Dass ich mich in meinen jungen Jahren nicht auf eine Partnerschaft verständigen konnte, mag auch daran liegen, dass ich mit meiner eigenen Generation, den 1970ern, nie viel anfangen konnte. Ich war nie ein Juppie, dafür war ich zu religiös, zu familienaffin – vielleicht hätte ich mich geborgener gefühlt, wenn ich zwanzig Jahre später geboren wäre. Andererseits bin ich durchaus froh, dass ich eine Kindheit so ganz ohne Smartphones, Internet und Social Media und ohne kontrollwütige Eltern und G8 verleben durfte.

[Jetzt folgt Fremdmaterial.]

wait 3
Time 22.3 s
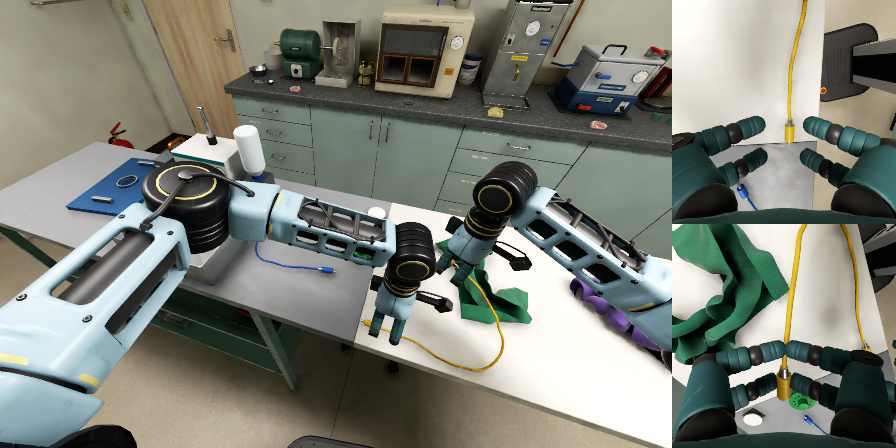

Man darf auch nie vergessen, dass mein gesamtes Leben von Pflegefällen flankiert wurde. Ich wohnte immer, von Kind auf, direkt neben einem Menschen, der qualvoll dahinsiechte: Opa, Schwiegertante, Oma, Mutter. Das schreckt Besucher ab und stumpft ab, nimmt die Lust an Zärtlichkeit. Selten war es Frühling in meinem Leben. Ich war quasi ein Mandelbäumchen in Grönland. Das ist dem Aufbau von partnerschaftlichen Beziehungen ebenso wenig förderlich wie der Familiengründung. Meine letzten zwei Partnerschaften ging unter anderem auch daran zugrunde – andererseits fühlte ich mich auch nicht getragen – insofern waren diese Beziehungen wohl auch nicht tragfähig. So gibt es dann auch nicht wirklich etwas darüber zu bedauern, dass sie gescheitert sind. Ich muss mir allerdings auch nicht vorwerfen lassen, dass ich es nicht versucht hätte und dass es nur an mir lag.

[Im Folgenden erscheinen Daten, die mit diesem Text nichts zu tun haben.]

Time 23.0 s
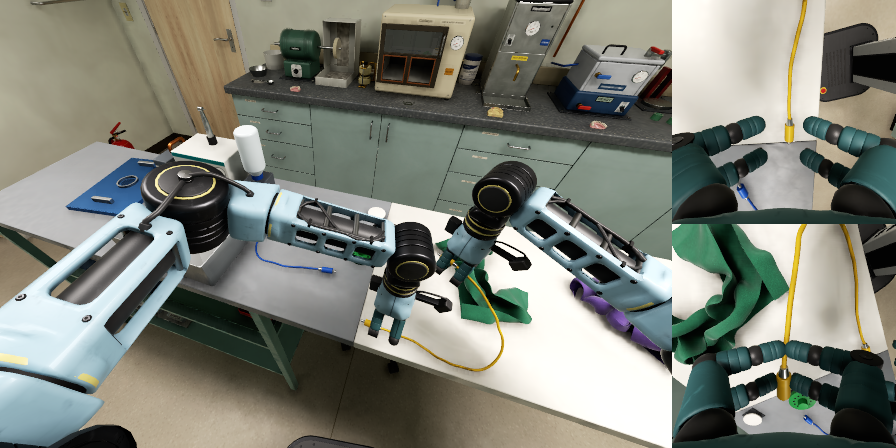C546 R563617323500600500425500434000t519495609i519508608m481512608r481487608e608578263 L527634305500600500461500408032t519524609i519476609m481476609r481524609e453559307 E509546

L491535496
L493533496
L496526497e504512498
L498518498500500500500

Letztlich war ich im Leben immer dann erfolgreich, wenn ich alleine war. So vermehrt man sich nicht, aber mein Leben war erfüllt: Ich hatte trotz anfälliger Gesundheit mehr Raum, eigenen Interessen zu folgen und konnte Wege ohne Rücksicht auf Partnerinnen und Kinder versuchen oder zumindest zuende denken. Das machte mein Leben weniger banal, als es bei Menschen ist, die ganz „normale“ Wege gehen und bürgerliche Privatutopien mit Eigenheim und Kleinfamilie leben. Es ist ein Irrglaube, damit das eigene Leben verlängern oder vertiefen zu können, um mit Max Frisch zu sprechen, ohnehin unsinnig:
„Ihr [die Männer] nehmt das Kind nicht als Kind, als neues Wesen, sondern als Verlängerung eures eigenen Lebens, darum wollt ihr einen Sohn, eine Fortpflanzung, damit ihr euch nicht zu sterben braucht …“ Hanna zu Walter Faber in Max Frisch: Homo Faber
Ähnliches gilt, finde ich, im Übrigen auch für Partnerschaften: Eine Partnerin oder ein Partner ist keine Ergänzungskomponente für den persönlichen Life-Style und das Ego. Partnerschaft entsteht durch eine zwischenmenschliche Beziehung, die in sich selbst durch Zweisamkeit entsteht. Mit Gottes Segen gründet sich dadurch eine Familie mit Kindern – was keineswegs selbstverständlich gelingt.
Es ist müßig, sich über etwas zu beschweren, was nicht ist und nicht geworden ist.